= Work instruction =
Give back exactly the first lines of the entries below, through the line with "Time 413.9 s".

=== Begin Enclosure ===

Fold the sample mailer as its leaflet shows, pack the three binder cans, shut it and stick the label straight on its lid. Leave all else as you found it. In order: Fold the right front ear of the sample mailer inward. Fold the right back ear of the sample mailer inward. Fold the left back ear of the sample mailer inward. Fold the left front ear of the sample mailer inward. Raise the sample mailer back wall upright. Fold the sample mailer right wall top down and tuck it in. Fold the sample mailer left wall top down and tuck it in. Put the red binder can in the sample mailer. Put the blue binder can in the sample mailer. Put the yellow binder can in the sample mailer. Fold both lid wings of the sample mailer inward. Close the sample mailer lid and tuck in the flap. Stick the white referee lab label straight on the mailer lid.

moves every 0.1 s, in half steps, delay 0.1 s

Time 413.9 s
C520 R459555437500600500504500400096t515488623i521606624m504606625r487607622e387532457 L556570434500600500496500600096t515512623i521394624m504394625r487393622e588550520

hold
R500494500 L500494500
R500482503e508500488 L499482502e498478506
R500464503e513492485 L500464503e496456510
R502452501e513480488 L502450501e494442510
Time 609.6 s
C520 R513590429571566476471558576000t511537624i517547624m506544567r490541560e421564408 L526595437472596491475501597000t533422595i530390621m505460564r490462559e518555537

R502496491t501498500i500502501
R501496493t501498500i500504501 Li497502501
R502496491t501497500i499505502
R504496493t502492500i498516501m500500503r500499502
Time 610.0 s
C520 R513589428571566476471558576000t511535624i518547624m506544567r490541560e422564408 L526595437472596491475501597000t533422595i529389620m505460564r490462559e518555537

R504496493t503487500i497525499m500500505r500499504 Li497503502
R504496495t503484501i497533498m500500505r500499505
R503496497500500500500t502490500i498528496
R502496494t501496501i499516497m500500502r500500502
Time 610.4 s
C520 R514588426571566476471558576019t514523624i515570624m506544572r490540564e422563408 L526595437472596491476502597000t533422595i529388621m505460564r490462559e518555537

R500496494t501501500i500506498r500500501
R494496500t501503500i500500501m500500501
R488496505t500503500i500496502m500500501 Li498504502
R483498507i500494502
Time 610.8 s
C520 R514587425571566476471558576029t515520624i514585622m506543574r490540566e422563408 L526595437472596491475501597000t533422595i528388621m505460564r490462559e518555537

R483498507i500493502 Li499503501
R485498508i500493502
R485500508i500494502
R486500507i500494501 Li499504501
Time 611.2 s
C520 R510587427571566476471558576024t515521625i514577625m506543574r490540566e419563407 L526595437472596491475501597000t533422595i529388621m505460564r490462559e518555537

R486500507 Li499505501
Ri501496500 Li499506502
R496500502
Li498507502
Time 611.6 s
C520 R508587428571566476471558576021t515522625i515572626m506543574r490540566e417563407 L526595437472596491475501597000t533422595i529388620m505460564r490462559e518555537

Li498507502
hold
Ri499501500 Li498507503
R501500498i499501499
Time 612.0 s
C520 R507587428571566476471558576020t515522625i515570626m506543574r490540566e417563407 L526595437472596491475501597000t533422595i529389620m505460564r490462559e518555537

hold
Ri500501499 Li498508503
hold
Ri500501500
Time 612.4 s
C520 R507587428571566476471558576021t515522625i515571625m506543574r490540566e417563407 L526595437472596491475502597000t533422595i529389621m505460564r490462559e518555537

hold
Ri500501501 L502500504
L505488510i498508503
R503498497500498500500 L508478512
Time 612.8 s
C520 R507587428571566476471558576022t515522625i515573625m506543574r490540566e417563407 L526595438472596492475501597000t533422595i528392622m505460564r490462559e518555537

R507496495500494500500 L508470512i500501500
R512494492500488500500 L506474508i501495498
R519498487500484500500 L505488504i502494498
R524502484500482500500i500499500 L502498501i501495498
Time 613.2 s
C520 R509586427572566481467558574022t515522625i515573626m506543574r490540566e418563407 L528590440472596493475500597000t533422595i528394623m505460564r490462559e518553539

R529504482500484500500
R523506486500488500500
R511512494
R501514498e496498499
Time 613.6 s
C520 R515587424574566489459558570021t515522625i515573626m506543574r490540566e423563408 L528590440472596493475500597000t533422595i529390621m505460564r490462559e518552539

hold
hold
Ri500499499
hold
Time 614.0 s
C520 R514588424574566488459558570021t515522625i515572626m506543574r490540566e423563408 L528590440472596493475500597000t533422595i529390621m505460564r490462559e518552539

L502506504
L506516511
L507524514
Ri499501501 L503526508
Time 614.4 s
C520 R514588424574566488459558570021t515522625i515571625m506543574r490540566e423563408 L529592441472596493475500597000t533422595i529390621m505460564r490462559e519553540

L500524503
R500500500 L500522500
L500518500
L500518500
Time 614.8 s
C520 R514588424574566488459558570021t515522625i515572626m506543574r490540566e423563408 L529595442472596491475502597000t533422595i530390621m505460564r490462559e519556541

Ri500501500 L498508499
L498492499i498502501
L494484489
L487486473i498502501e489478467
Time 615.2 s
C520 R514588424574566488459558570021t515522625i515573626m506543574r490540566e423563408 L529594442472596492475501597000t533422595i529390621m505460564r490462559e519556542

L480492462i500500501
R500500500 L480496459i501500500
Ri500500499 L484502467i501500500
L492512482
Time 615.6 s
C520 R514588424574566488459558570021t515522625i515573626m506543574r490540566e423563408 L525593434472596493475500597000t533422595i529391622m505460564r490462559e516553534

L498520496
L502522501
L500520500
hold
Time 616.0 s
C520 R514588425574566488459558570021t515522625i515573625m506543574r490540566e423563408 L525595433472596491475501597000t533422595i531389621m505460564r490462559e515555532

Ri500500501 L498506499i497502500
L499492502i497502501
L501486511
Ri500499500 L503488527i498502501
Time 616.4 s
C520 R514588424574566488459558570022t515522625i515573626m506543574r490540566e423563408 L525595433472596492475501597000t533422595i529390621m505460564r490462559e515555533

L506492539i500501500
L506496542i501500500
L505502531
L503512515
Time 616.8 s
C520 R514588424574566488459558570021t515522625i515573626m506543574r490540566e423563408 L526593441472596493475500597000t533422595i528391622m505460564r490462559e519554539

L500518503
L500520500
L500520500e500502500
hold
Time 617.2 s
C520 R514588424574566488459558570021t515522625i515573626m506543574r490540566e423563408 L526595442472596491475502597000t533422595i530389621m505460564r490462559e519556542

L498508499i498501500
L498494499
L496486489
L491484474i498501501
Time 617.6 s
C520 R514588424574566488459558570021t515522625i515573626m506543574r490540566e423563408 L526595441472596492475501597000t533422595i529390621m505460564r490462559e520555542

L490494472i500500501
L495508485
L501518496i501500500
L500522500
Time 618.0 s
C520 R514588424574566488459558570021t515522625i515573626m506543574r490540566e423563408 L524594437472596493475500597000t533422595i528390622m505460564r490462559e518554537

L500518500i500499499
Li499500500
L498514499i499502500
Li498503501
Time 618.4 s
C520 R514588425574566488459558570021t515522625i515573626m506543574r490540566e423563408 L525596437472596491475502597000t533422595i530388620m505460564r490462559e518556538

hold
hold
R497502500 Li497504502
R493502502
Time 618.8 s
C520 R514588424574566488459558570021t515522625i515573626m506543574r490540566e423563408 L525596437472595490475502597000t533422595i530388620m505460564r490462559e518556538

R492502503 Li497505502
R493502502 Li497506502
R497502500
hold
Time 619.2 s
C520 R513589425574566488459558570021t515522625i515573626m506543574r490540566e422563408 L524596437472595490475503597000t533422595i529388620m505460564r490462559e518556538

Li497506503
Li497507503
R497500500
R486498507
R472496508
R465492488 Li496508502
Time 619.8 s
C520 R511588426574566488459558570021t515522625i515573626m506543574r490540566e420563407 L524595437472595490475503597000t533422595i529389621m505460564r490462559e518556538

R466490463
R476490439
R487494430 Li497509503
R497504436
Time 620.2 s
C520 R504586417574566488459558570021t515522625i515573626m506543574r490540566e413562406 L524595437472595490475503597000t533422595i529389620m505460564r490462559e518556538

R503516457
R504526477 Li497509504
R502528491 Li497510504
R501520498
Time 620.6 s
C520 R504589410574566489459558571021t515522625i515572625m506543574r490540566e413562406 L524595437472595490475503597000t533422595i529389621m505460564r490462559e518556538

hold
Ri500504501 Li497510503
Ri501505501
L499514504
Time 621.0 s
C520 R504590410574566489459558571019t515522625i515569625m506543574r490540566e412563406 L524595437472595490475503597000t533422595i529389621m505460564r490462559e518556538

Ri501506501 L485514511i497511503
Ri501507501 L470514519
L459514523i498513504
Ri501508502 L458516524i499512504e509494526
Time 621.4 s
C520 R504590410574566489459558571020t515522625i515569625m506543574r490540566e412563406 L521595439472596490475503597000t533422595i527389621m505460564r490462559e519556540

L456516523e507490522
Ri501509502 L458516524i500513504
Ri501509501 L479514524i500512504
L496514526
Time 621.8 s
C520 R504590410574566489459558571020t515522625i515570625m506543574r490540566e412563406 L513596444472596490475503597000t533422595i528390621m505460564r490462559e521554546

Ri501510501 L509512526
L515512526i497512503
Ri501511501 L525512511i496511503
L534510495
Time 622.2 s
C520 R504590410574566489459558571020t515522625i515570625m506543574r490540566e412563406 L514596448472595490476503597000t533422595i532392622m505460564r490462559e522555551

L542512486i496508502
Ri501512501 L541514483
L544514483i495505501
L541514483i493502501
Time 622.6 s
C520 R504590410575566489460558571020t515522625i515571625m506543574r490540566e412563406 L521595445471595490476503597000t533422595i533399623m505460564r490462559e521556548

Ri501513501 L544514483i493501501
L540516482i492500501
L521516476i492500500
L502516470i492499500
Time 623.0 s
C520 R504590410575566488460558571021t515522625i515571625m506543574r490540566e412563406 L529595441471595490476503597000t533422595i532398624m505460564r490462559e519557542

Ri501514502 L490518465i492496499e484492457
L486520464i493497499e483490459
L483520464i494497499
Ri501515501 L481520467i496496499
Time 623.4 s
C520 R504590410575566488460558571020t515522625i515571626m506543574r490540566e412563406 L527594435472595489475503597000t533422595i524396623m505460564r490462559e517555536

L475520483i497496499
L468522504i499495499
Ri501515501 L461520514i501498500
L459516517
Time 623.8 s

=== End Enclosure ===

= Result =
Fold the sample mailer as its leaflet shows, pack the three binder cans, shut it and stick the label straight on its lid. Leave all else as you found it. In order: Fold the right front ear of the sample mailer inward. Fold the right back ear of the sample mailer inward. Fold the left back ear of the sample mailer inward. Fold the left front ear of the sample mailer inward. Raise the sample mailer back wall upright. Fold the sample mailer right wall top down and tuck it in. Fold the sample mailer left wall top down and tuck it in. Put the red binder can in the sample mailer. Put the blue binder can in the sample mailer. Put the yellow binder can in the sample mailer. Fold both lid wings of the sample mailer inward. Close the sample mailer lid and tuck in the flap. Stick the white referee lab label straight on the mailer lid.

moves every 0.1 s, in half steps, delay 0.1 s

Time 413.9 s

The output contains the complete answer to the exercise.